Variable Type Information
1984/85 Discrete Count of rock-wren at each of 12 locations in 1984/85.
2005 Discrete Count of rock-wren at each of 12 locations in 2005.
Change Discrete Difference in count between 2005 and 1984/85.

There is 1 data file associated with this presentation. It contains the data you will need to complete the lesson tasks.

Video

Objectives

Learning Objectives

New skills and concepts:

  1. Jitter plot.

  2. Add line to plot.

Reinforcing skills and concepts seen in earlier lessons:

  1. Read data.

  2. Summary statistics.

  3. Strip chart.

  4. Confidence interval and hypothesis test for mean, difference in means.

  5. Bootstrap confidence interval.

Tasks

0. Read and Format data

0a. Read in the data

First check you have installed the package readxl (see Section 2.6) and set the working directory (see Section 2.1), using instructions in Getting started with R.

Load the data into R.

Important Information

Name your data wren for easier reference later.

Previous Lesson

To load the data in R we run code analogous to Task 0 in Cockles Section 3.0.1

The code has been hidden initially, so you can try to load the data yourself first before checking the solutions.

Code
library(readxl) #loads readxl package

wren<-read_xls("Wren bird data.xls") #loads the data file and names it wren

head(wren) #view beginning of data frame
Code
library(readxl) #loads readxl package
Warning: package 'readxl' was built under R version 4.2.2
Code
wren<-read_xls("Wren bird data.xls") #loads the data file and names it wren

head(wren) #view beginning of data frame
# A tibble: 6 × 3
  `1984/85` `2005` Change
      <dbl>  <dbl>  <dbl>
1         2      1     -1
2         1      1      0
3         1      1      0
4         1      0     -1
5         3      2     -1
6         3      1     -2

This opens a data frame containing 3 columns. 1984/85 is the number of rock wren counted at the 12 locations in the year 1985, 2005 is the counts in the same areas ten years later in 2005, and Change is the difference between the counts in 1985 and 2005.

1. Plot Data

1a. Scatter Plot

Construct a scatter plot of the 2005 count versus the 1984/85 count.

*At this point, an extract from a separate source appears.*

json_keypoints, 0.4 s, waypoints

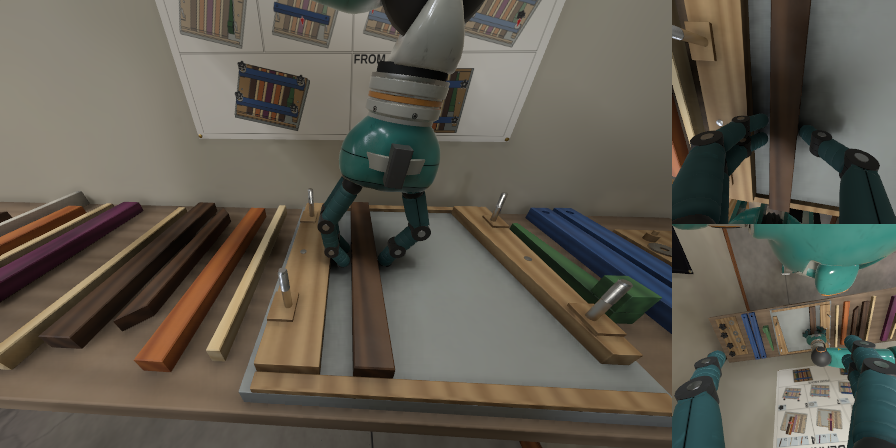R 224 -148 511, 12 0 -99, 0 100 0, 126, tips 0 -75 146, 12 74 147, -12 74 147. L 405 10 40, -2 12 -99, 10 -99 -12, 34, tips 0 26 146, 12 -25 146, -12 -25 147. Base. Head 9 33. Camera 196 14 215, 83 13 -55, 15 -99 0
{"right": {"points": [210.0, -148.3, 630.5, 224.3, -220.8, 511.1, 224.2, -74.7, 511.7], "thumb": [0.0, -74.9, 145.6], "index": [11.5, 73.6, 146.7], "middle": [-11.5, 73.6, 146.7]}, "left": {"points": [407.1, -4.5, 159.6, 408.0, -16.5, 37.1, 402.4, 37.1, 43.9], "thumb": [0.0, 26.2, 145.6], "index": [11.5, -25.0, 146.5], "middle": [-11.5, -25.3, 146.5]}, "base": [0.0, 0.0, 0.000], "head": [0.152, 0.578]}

What do you notice about the data?

Code
plot(wren$`1984/85`,wren$`2005`,pch=18,col="green3",xlab="Count 1984/85",ylab="Count 2005",main = "Counts of Rock Wren in Fiordland")
Code
plot(wren$`1984/85`,wren$`2005`,pch=18,col="green3",xlab="Count 1984/85",ylab="Count 2005",main = "Counts of Rock Wren in Fiordland")

Some of the points lie directly on top of each other - there are 12 points in the data set but only 10 points showing in the graph.

1b. Scatter Plot with Jitter

Adding a small amount of variation (jitter) to one of the counts allows the overlapping points to be seen.

Jitter one of the variables, then use this to construct a new scatter plot.

A new column with the random variation can be produced using the jitter() function on the 1984/85 counts

Code
wren$Jitter1985<-jitter(wren$`1984/85`,factor=1.5)

Use this column to recreate the scatter plot, with added random jitter

Code
plot(wren$Jitter1985,wren$`2005`,pch=18,col="green3",xlab="Count 1984/85",ylab="Count 2005",main = "Counts of Rock Wren in Fiordland")

You can now see the two hidden points. The exact location of the points will vary for everyone as the jitter is random.

Code
#variable with random jitter
wren$Jitter1985<-jitter(wren$`1984/85`,factor=1.5)

plot(wren$Jitter1985,wren$`2005`,pch=18,col="green3",xlab="Count 1984/85",ylab="Count 2005",main = "Counts of Rock Wren in Fiordland")

You should now see the two hidden points. The exact location of the points will vary for everyone as the jitter is random.

Produce the plot of Change versus 1984/85, with added jitter if necessary.

Does this show what’s happening in the data more clearly? Why or why not?

1c. Add Line

Add a 1-1 line to show the counts that would be expected if there was no change between 1984/85 and 2005.

Code
#repeat plot from Task 1a.
plot(wren$Jitter1985,wren$`2005`,pch=18,col="green3",xlab="Count 1984/85",ylab="Count 2005",main = "Counts of Rock Wren in Fiordland")

#add line with intercept 0 and slope 1
abline(0,1)
Code
#repeat plot from Task 1a.
plot(wren$Jitter1985,wren$`2005`,pch=18,col="green3",xlab="Count 1984/85",ylab="Count 2005",main = "Counts of Rock Wren in Fiordland")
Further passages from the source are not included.